In fact, the Israeli Ambassador to Ankara was expelled when Israel defended itself against the many rockets launched from Gazza: The reason was “excessive force used against the civil population” of the Strip. And Israel expelled the Turkish Consul General to Tel Aviv…  These were really early attempts.

Nowadays, both parties have agreed to nominate their new Ambassadors. As stated by an Israeli diplomat in Turkey, “it’s a matter of time and not of if’s”… In fact, the elections to be held in Israel may be an essential factor that may cause some delays. What if Netanyahu wins the elections and becomes once again Israeli PM? Will the two, Erdogan and Bibi, that despise each other, be in the position to lead their countries through the softening process? 

However, other important issues are also pending. The fact that some Hamas leaders are residing in Turkey is one of them. This would not be something that Israel would like to see…  One may ask why Hamas is so prevalent in the Turkish ruling circles. The answer will lie in the extensive sympathy the AKP 2 has for the Palestinian cause and Hamas in particular. The fact that the latter is seen as a terrorist by NATO – which Turkey has been a member of since 1952 – and not by Ankara, is a situation that needs to be clarified by Turkish authorities.

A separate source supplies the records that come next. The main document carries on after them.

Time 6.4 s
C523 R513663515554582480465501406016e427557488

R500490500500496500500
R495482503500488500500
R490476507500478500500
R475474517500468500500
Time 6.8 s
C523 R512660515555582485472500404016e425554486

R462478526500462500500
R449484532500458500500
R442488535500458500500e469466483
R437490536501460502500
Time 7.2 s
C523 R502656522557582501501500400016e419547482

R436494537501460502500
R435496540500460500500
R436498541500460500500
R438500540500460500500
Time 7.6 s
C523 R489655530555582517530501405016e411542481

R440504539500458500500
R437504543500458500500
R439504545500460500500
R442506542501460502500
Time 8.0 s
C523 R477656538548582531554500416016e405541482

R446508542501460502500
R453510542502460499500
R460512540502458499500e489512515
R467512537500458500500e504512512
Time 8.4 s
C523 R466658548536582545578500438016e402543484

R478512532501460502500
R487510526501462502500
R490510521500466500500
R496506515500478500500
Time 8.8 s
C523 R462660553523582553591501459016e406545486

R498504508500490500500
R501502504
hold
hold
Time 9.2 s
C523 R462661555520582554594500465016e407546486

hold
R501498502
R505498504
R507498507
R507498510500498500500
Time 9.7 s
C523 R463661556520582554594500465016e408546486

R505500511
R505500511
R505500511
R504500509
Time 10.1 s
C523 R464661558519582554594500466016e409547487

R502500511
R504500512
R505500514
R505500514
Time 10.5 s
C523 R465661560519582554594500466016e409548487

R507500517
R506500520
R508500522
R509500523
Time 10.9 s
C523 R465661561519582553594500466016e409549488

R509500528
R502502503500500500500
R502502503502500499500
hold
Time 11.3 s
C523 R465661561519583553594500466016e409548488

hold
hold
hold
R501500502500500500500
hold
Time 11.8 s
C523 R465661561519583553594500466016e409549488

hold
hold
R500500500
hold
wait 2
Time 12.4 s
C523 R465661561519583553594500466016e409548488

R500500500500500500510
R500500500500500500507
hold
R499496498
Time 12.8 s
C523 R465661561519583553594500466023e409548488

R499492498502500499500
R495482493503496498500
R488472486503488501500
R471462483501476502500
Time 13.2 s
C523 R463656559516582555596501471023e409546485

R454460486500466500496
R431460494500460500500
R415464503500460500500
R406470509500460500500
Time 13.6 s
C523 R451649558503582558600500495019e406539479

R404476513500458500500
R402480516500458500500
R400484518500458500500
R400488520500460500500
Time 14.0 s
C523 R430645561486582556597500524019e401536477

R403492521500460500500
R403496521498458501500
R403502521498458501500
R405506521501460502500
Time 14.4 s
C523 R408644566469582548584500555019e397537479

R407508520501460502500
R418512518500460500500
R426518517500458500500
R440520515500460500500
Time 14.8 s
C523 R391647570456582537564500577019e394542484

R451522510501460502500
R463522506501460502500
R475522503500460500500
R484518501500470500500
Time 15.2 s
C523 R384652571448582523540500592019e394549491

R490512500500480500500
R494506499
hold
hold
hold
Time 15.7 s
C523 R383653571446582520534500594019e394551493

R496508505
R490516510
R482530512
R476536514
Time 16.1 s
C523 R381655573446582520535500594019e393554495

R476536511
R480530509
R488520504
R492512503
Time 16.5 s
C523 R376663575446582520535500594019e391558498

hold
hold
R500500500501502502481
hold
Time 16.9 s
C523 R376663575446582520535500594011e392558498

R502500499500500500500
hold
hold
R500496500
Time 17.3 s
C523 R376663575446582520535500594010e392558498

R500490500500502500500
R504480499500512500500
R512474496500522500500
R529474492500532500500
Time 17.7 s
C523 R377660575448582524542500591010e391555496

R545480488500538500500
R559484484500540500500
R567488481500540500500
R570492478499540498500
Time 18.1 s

Nobody awaits to see a deadlock relationship prosper in a couple of months.

However, it’s good enough to trace some hints that prove the positive way things are moving. A September 4th news diffused by Reuters informs about the docking of a Turkish warship to Haifa Port with a heading: “Turkish Warship docks in Israel as bilateral ties warm”…

Marsel Russo was born in Istanbul and was raised in a secular Jewish family. He holds a Chemistry degree and an MBA. His deep interest in the Jewish history of the 20th century, as well as other topics, has appeared since 2005 in Shalom, the weekly newspaper of the Jewish community of Turkey.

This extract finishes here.